Paul Simonis (Go Ahead Eagles)
Eindklassering: 7 | Punten: 51 | Doelsaldo: +2 (57-55)Na het vertrek van succestrainer René Hake naar Manchester United, zocht Go Ahead Eagles naar een nieuwe coach. In hun zoektocht kwamen ze ver in onderhandelingen met Maurice Steijn, die echter op een buitenlandse aanbieding wachtte. Tot ieders verbazing werd Paul Simonis aangesteld. De 40-jarige coach, die geen profcarrière als speler heeft, werkte eerder jarenlang bij de jeugdopleiding van Sparta Rotterdam en was ook vier seizoenen assistent bij Kees van Wonderen, inclusief zijn eerste twee jaren bij Go Ahead.

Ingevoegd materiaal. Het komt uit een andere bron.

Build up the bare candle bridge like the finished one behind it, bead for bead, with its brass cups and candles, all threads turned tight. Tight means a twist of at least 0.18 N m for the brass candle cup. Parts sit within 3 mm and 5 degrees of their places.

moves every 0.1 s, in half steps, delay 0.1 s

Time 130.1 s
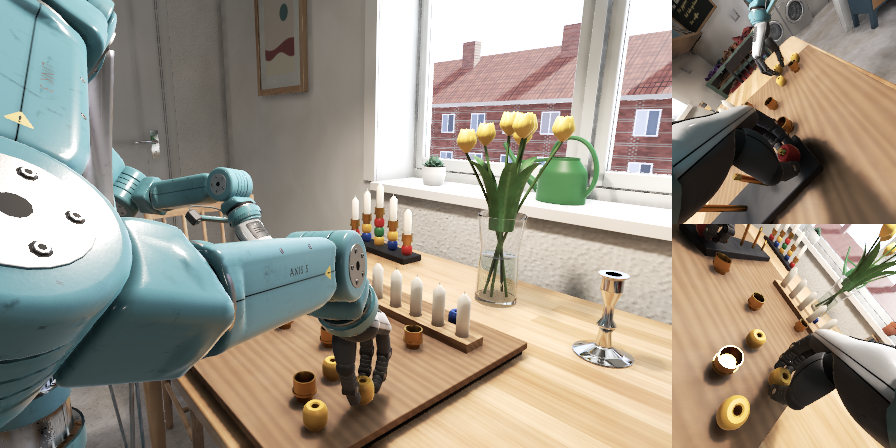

Onder Simonis' leiding speelde de club aantrekkelijk voetbal en eindigde op de zevende plaats, iets wat sinds het seizoen 1970/71 niet meer was voorgekomen. Bovendien werd de KNVB Beker gewonnen. De opportunistische voetbalwereld bewees zijn snelheid toen Simonis deze week als kandidaat bij Ajax werd genoemd, maar hij verlengde zijn contract in Deventer tot medio 2027, waardoor hij de stap naar een topclub voorlopig uitstelt.Peter Bosz (PSV)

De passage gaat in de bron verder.